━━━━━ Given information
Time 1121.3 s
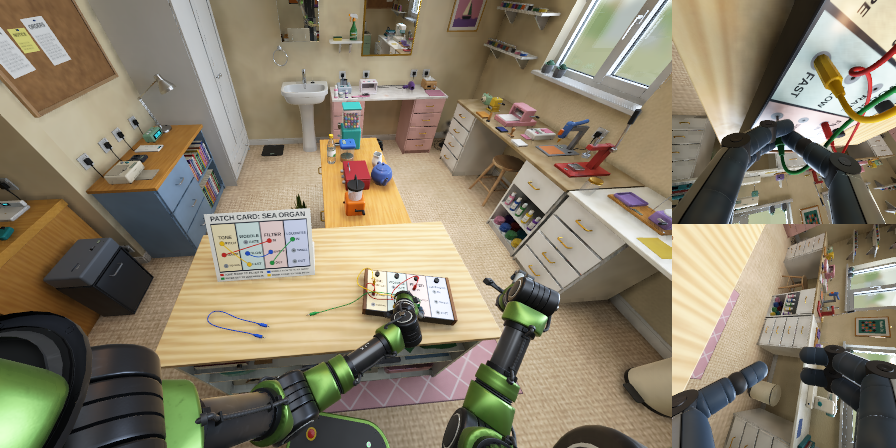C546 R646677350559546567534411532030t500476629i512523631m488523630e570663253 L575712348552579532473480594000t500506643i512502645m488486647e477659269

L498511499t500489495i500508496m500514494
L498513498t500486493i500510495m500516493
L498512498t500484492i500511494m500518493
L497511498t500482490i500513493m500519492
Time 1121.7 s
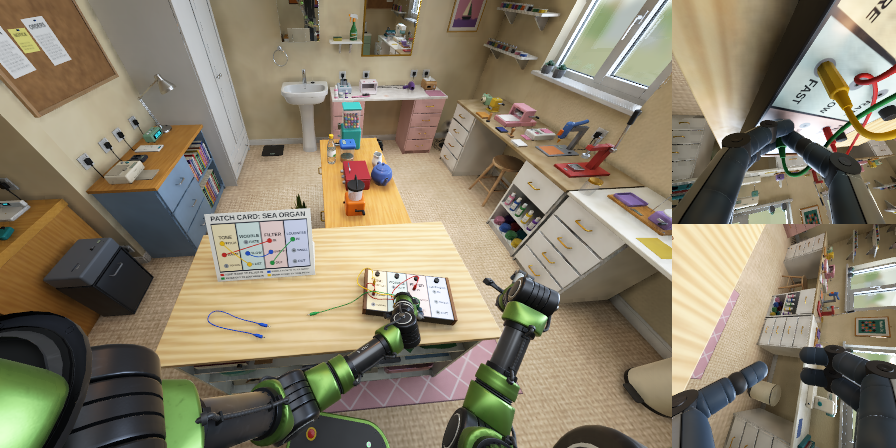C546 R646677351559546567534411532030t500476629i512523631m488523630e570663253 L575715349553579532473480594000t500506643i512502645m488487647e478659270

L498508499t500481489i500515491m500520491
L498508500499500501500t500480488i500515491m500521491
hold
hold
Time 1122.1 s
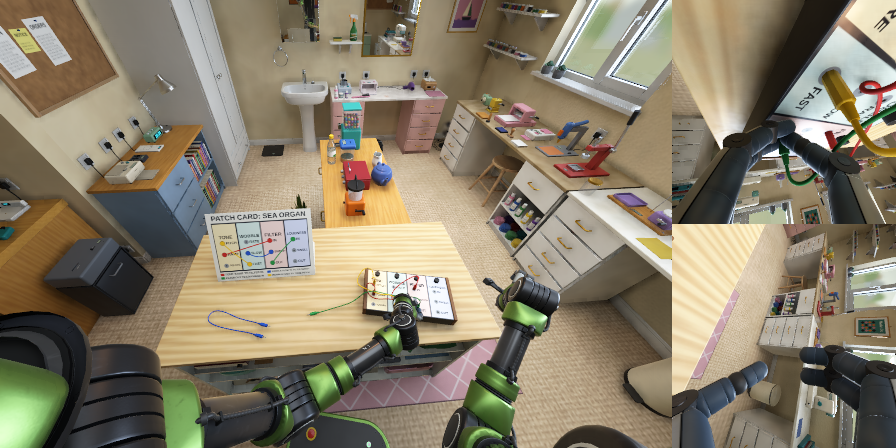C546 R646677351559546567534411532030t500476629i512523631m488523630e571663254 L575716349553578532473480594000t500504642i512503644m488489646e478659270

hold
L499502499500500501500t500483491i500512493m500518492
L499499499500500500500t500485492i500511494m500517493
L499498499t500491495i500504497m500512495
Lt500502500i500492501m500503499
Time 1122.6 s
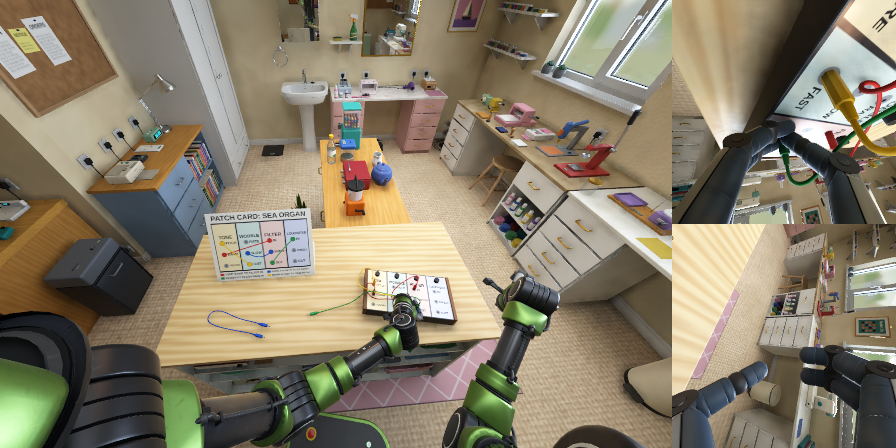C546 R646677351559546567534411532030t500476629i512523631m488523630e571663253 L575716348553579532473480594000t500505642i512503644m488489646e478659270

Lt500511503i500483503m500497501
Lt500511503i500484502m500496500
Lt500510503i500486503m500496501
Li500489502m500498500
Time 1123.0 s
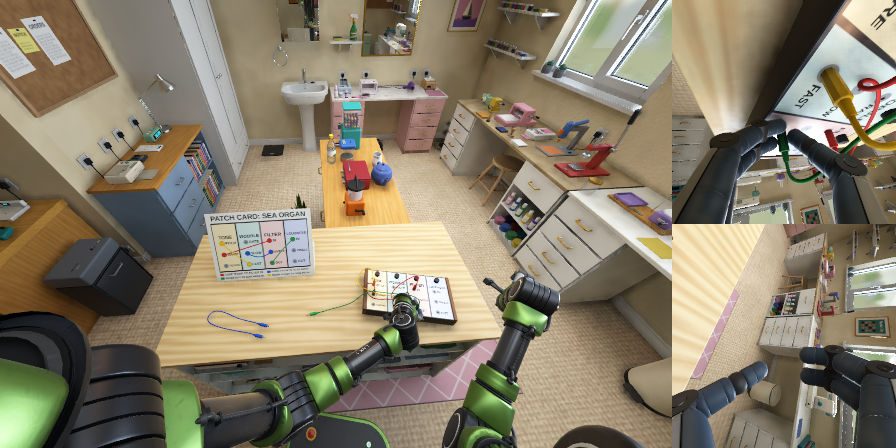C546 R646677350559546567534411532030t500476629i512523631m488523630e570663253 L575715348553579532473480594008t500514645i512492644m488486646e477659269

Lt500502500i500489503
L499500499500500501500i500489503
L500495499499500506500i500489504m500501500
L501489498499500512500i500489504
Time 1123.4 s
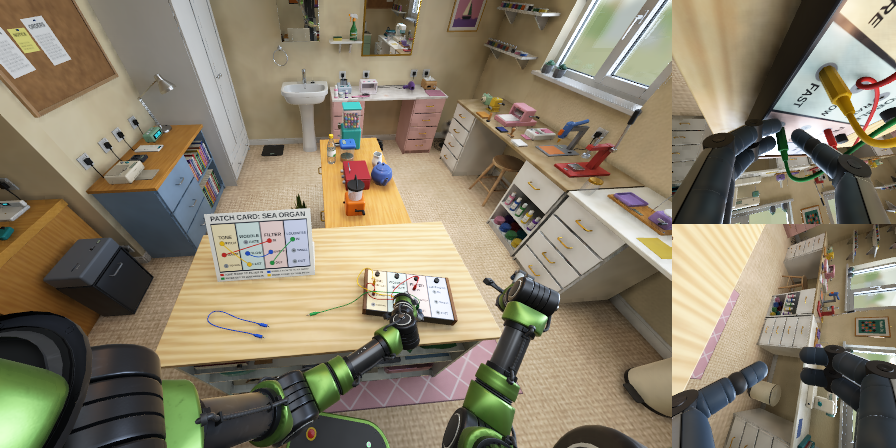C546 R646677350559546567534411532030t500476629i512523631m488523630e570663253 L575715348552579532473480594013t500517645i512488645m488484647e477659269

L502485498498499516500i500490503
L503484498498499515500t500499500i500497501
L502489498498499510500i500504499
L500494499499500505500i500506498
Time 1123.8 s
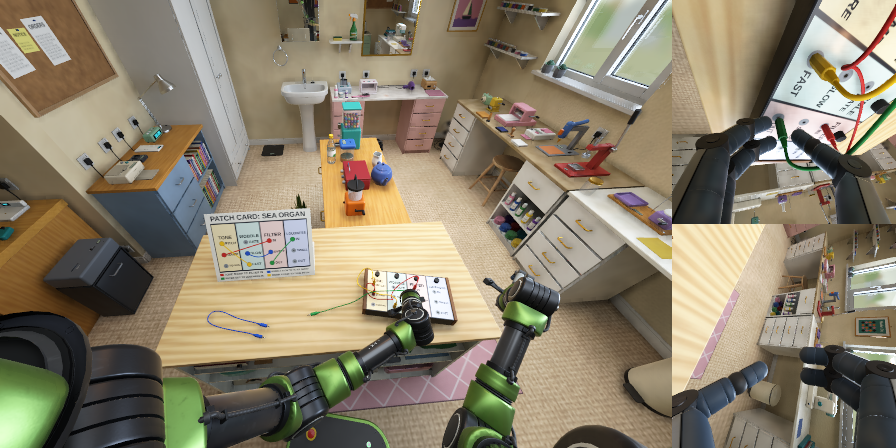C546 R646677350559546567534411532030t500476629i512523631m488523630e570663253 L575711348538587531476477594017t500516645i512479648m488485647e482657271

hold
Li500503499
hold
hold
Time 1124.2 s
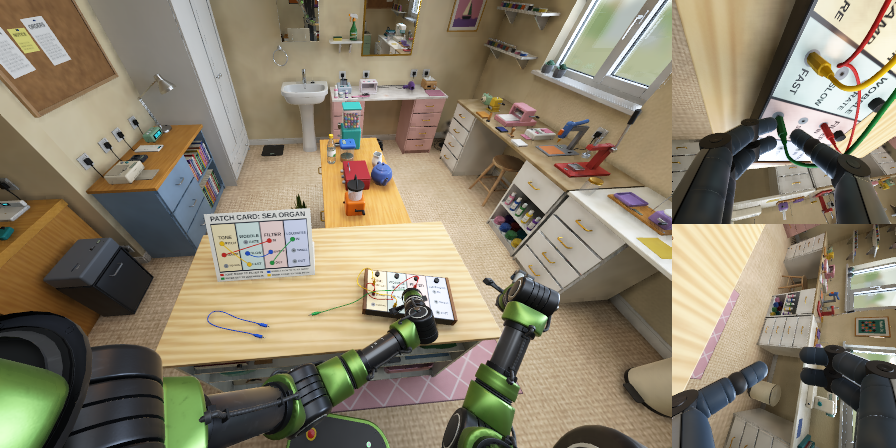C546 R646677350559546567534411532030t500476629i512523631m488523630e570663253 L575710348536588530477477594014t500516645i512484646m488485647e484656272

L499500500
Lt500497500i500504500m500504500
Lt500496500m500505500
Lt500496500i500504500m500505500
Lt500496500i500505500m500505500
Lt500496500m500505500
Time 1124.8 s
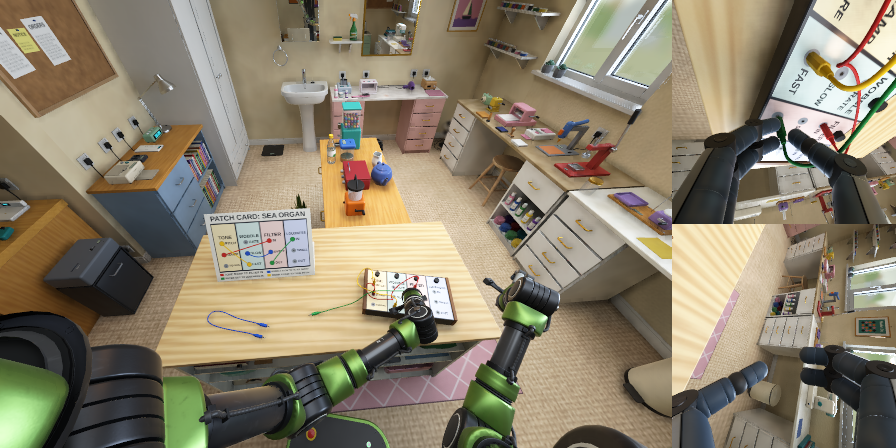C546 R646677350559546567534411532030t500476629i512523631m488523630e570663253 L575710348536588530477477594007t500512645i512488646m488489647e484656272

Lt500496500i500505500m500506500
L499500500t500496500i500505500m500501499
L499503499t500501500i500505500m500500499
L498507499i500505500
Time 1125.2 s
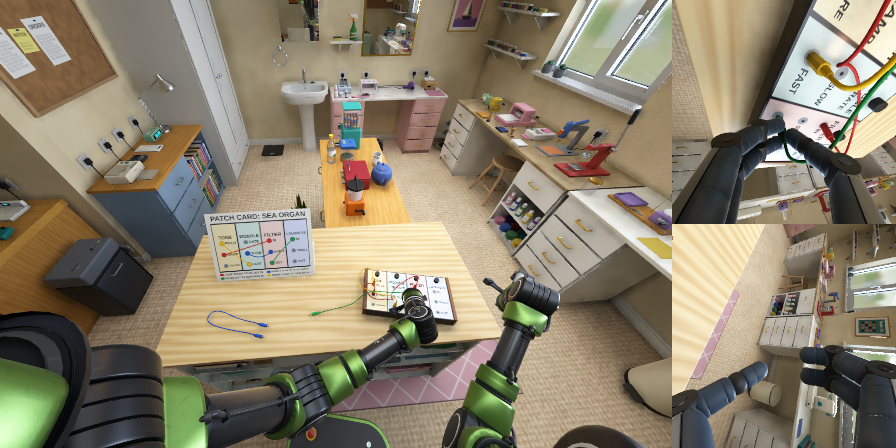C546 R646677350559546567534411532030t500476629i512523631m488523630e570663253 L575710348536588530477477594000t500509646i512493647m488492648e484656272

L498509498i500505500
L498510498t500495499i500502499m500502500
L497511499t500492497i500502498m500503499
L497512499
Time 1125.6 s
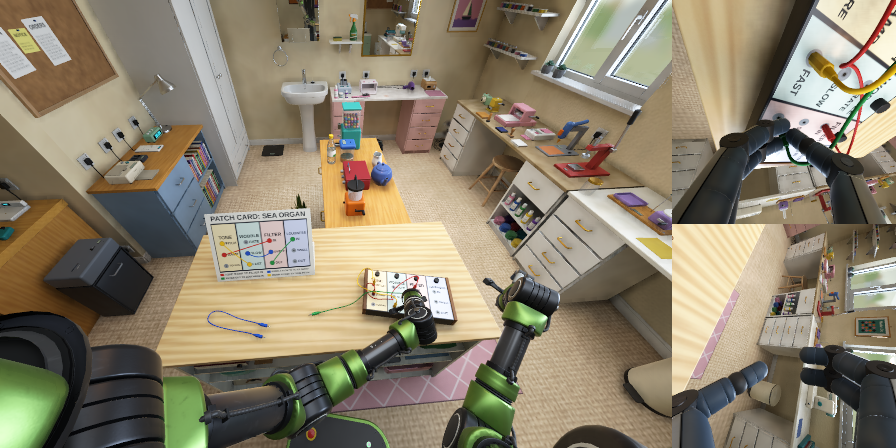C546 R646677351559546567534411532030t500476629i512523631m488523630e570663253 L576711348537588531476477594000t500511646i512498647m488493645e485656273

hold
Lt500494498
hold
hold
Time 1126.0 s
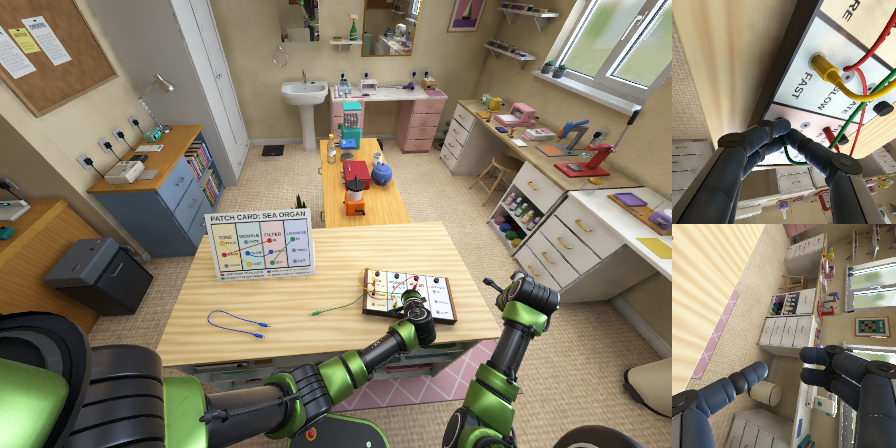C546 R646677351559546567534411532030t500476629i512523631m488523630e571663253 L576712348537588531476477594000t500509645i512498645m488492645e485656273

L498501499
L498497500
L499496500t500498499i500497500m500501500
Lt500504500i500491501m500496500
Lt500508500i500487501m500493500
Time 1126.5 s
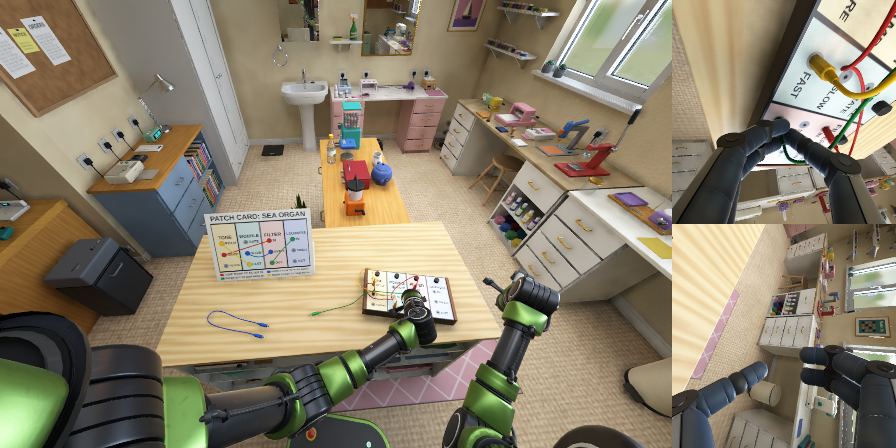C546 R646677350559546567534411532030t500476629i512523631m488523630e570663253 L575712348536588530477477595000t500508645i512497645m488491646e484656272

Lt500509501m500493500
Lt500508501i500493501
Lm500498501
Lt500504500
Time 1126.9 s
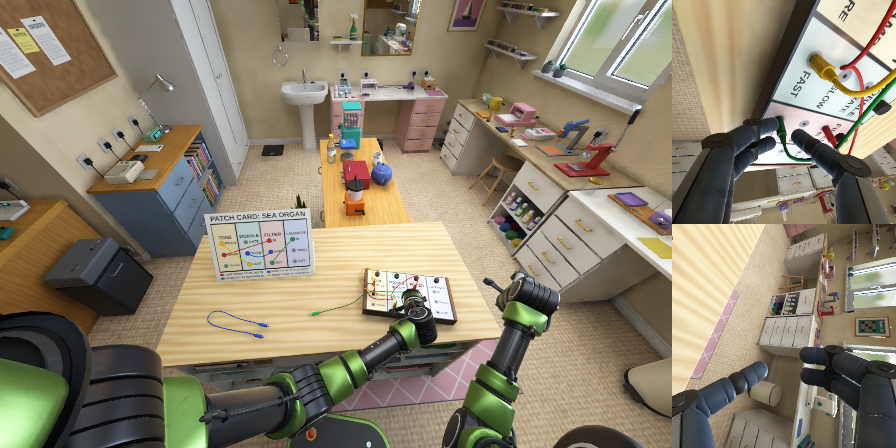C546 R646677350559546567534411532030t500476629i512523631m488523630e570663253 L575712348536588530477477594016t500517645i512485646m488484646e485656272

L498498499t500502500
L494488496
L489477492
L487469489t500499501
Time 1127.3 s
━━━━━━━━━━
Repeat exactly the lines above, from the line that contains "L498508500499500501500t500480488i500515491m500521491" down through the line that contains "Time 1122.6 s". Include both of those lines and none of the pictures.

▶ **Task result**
L498508500499500501500t500480488i500515491m500521491
hold
hold
Time 1122.1 s
C546 R646677351559546567534411532030t500476629i512523631m488523630e571663254 L575716349553578532473480594000t500504642i512503644m488489646e478659270

hold
L499502499500500501500t500483491i500512493m500518492
L499499499500500500500t500485492i500511494m500517493
L499498499t500491495i500504497m500512495
Lt500502500i500492501m500503499
Time 1122.6 s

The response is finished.